志村けんさんの訃報は、午前中うちの子供から電話がかかってきてそこで初めて知らされた。
なんだかとてもショックだった。
なんて言っていいのか良くわからないけれども、すごく身近な人が突然いなくなってしまうような戸惑いを感じた。
特別僕は志村けんの良いファンと言う訳ではないのだけれども、その日はなんだかとても悲しくなった。
物心ついた頃の記憶では、ドリフターズの8時だよ全員集合は、うちの家では親たちに隠れて上の兄たちとこっそりと見るものだった。
厳格な祖母はこの番組は低俗で、見ると本当に頭が悪くなると思っていた節があり、「カラスの勝手でしょ」と歌うだけでも祖母は顔をしかめたものだ。
ナンセンスなギャグや、大仕掛けの舞台装置、生放送っぽいドタバタ、お約束の歌やダンス、下ネタっぽい笑いなど、子供ながらなんだかとても背徳な?感じで無性に面白かった。
なにより全員集合を見ながら兄たちとゲラゲラ笑いあった時間は、親には内緒の秘密を兄たちと共有している様に感じたものだ。

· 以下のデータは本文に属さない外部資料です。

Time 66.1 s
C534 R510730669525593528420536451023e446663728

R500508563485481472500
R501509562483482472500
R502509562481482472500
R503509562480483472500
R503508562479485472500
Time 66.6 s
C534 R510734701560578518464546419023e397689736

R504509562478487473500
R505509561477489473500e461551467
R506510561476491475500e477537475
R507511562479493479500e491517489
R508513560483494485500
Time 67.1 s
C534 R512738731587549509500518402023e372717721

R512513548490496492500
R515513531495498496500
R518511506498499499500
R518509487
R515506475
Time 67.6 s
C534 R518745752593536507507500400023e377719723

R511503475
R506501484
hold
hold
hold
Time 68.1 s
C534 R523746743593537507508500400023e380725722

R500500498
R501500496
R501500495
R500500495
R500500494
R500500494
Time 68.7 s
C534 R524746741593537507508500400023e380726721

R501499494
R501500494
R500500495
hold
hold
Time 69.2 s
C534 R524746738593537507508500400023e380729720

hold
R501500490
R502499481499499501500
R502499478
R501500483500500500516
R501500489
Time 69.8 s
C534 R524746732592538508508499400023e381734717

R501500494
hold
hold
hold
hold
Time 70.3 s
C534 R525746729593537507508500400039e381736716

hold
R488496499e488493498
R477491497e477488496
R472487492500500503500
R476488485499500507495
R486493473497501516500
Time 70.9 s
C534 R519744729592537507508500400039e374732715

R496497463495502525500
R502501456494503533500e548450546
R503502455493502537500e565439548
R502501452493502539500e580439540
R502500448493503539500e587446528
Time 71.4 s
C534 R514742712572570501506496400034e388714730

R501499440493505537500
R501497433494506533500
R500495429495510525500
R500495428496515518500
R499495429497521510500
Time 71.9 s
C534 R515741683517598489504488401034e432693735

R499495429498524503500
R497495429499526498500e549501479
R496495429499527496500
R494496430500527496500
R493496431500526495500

ドリフターズの中でも圧倒的に面白いのは志村けんだと話したが、兄は加藤茶の方が好きだったらしく良く言い合いをしたことを覚えている。
僕の志村けんは、兄たちとのそういう幸せな時間の記憶だ。
やがて兄たちは土曜日の夜は俺たちひょうきん族に乗り換え、僕は全員集合を見たかったけれどチャンネルの主導権はなかったので次第に志村けんを見なくなった。でも僕の中では志村けんは、笑いだったらひょうきん族のビートたけしよりも誰よりも面白い人だと思っていたし、今でもそう思っている。
笑いにもいろんな種類がある。
志村けんの笑いはチャップリンの無声映画お主人公の様に、ある種誰でも知っている変な人が、どこかでいろんな間違いを犯す。その所作が言葉とともに笑いになる。昔の喜劇役者の様なところが魅力だったと思う。
僕にとって懐かしい記憶と結びついたとっても楽しい時間を志村けんさんはテレビを通して与えてくれた。
志村けんさんのご冥福を祈ります。高井でした。